Actually, I haven't had an abusive relationship in quite some time... Not since 2010. I didn't start dating for a couple of years, and encountered a narcissist... Then stopped dating or getting involved with anyone at all for another 1 full year. Both the men and women I dated (and befriended) last year were highly supportive, would be there for me immediately if I needed them, never spoke down to me, accepted all my sides, understood my mental illness (my ex-gf was a counselor lol), etc. After my injury, even though we broke up my ex-girlfriend used to come over and help me take my wheelchair down the stairs and take me to target so I could do grocery shopping since I couldn't walk. Another guy I befriended who had a crush on me was amazing to me. In fact, my last boyfriend in particular was absolutely amazing! Most incredible character... did everything with respect, honor, trust, and was incredibly reliable. He used to handle my episodes beautifully and supported my independence... First suicidal bout I had while him and I were dating was after the breakup. He came over and held me and with tears in his eyes told me he couldn't handle it if I hurt myself and that it would absolutely end him.
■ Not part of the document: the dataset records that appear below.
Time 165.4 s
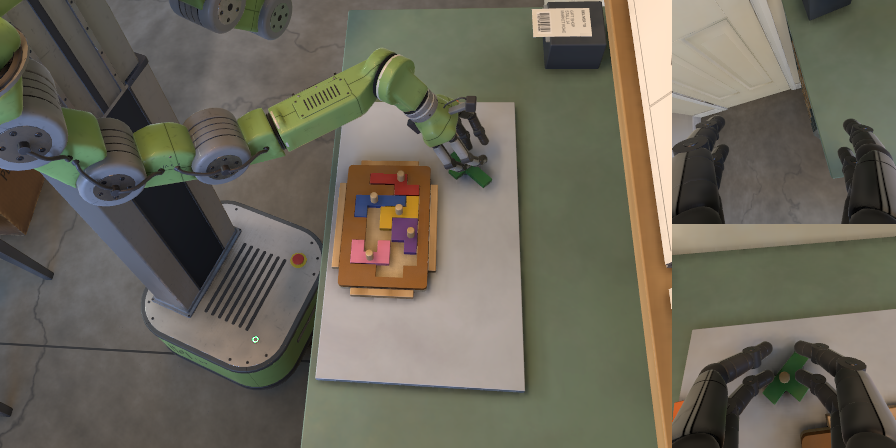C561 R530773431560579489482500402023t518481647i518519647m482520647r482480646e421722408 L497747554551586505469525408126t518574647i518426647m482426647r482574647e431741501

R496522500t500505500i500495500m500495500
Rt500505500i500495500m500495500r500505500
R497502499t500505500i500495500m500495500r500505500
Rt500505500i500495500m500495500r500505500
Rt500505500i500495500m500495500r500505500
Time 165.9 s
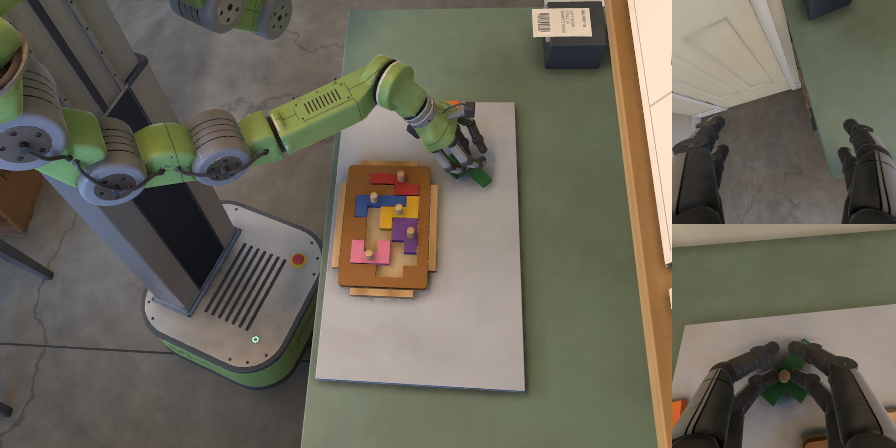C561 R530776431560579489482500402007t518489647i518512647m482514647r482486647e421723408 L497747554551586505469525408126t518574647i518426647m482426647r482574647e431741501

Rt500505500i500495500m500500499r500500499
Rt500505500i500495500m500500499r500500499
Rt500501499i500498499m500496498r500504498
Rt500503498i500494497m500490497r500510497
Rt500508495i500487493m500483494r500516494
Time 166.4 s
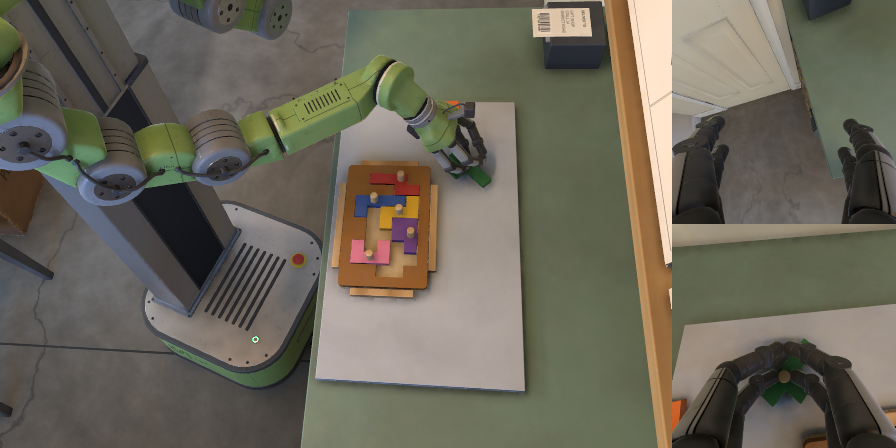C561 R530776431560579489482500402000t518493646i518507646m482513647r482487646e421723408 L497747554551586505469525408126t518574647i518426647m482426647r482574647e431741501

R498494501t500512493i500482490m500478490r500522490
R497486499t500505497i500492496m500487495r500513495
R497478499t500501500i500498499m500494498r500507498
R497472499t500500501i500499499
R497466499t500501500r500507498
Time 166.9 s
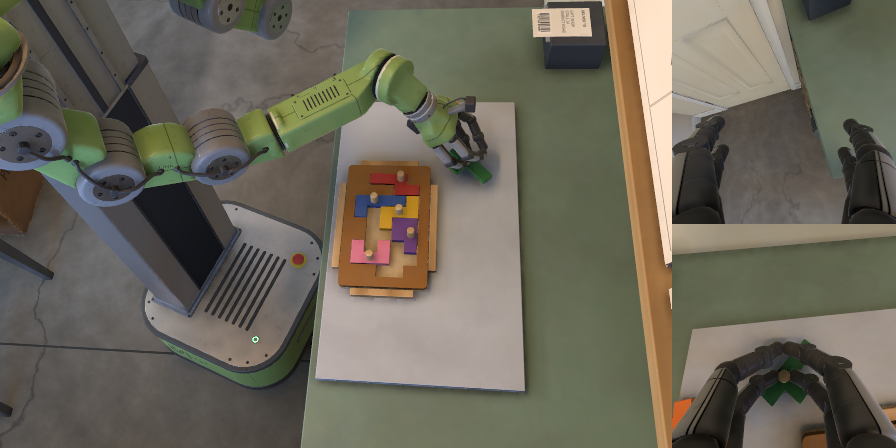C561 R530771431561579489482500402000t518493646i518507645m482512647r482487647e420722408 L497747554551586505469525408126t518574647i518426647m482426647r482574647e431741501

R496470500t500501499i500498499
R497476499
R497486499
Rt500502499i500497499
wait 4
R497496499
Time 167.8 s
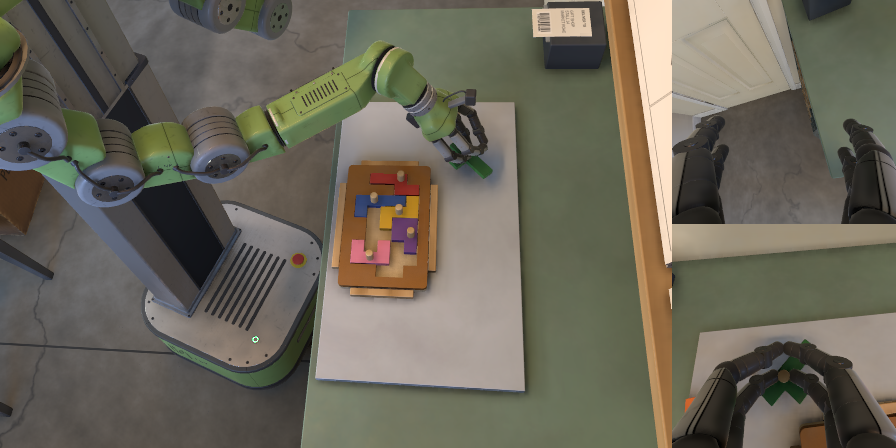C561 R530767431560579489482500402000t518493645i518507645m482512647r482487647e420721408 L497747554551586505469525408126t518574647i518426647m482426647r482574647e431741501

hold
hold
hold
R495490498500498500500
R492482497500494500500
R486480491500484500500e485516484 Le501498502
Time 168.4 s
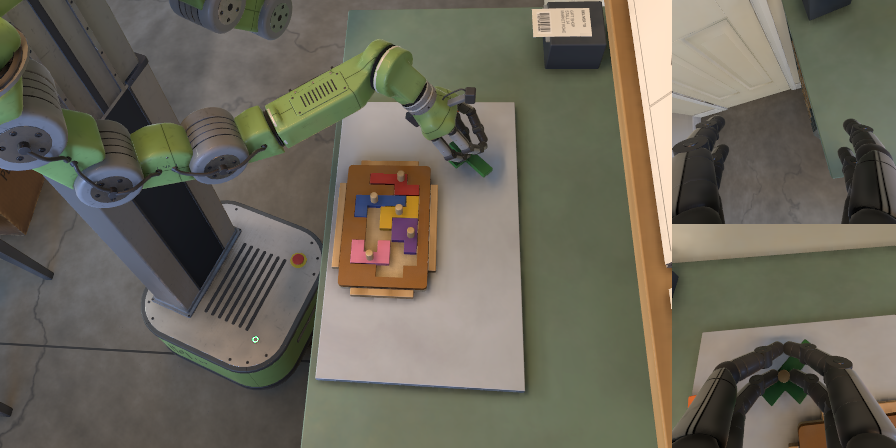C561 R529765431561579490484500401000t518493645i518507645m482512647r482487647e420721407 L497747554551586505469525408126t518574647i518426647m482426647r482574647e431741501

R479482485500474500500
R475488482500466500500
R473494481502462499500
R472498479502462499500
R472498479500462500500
He then proceeded to clean my entire house for me because I was so overwhelmed, brought me a huge daisy plant, and a bag of all my favorite foods. The breakup was hard on both of us but he went off to med school so we had to end things. I'm actually used to being treated ridiculously and exceptionally well. Don't get me wrong I've had a few bouts of bad people that I could easily see they were bad but ignored my gut, definitely learned my lesson then. BUT I also had one where I went out on a date with this gorgeous guy and I could tell he was a psycho after the first date... never spoke to him again and blocked his number. Men have made moves on me in private and I say get your hands off me or no I'm not doing that with you.
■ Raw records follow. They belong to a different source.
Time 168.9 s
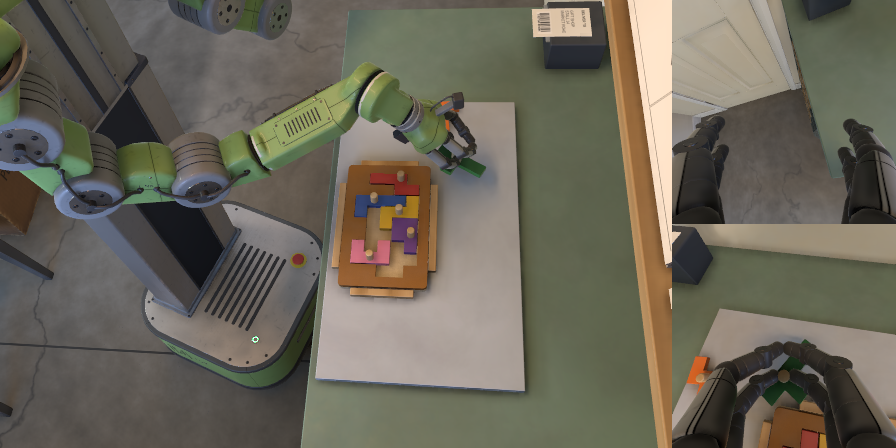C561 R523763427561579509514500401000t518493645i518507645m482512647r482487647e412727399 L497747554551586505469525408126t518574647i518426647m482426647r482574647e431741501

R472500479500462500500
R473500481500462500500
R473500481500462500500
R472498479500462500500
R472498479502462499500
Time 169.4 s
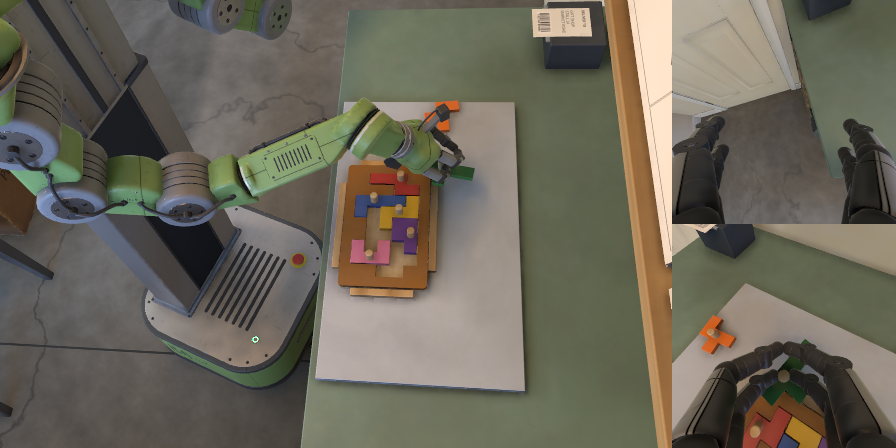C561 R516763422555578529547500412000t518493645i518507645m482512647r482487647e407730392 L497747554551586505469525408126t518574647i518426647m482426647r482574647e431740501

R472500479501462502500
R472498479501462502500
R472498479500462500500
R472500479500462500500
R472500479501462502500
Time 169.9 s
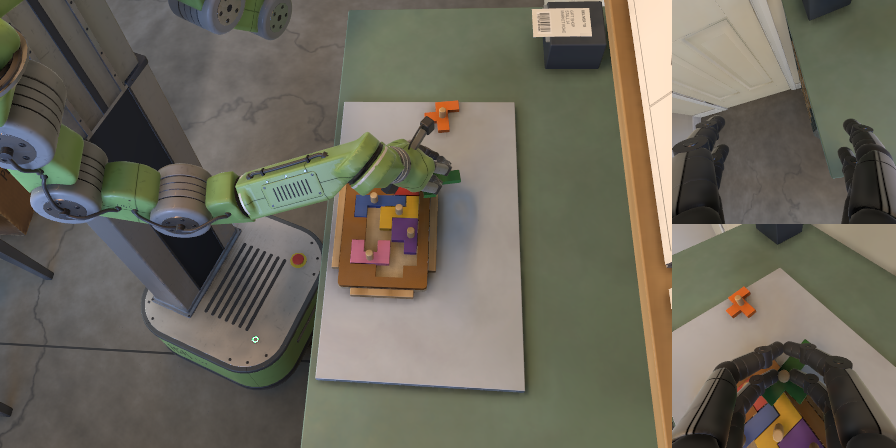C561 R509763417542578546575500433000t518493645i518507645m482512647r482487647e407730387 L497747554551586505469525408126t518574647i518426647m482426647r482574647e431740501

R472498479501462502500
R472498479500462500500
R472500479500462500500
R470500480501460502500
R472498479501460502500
Unfortunately, I'm used to being objectified big time, but when it comes to relationships, I am treated very well according to my own standards. I put my foot down QUICK if I don't like the way I'm being treated. I have no problems saying, "I love you, but this crap you're doing right here is a giant red flag. I'm not going to be with someone who treats me like xyz. So either stop it permanently or you'll lose me." I have no problems with the word no LOL.
My boyfriend's best friend even told him to lighten up and that I'm demanding normal human things. Hell, if he loves me... 3 years from now, I'll be able to look back and said he stopped doing that behavior 3 years ago. Otherwise, I'm out.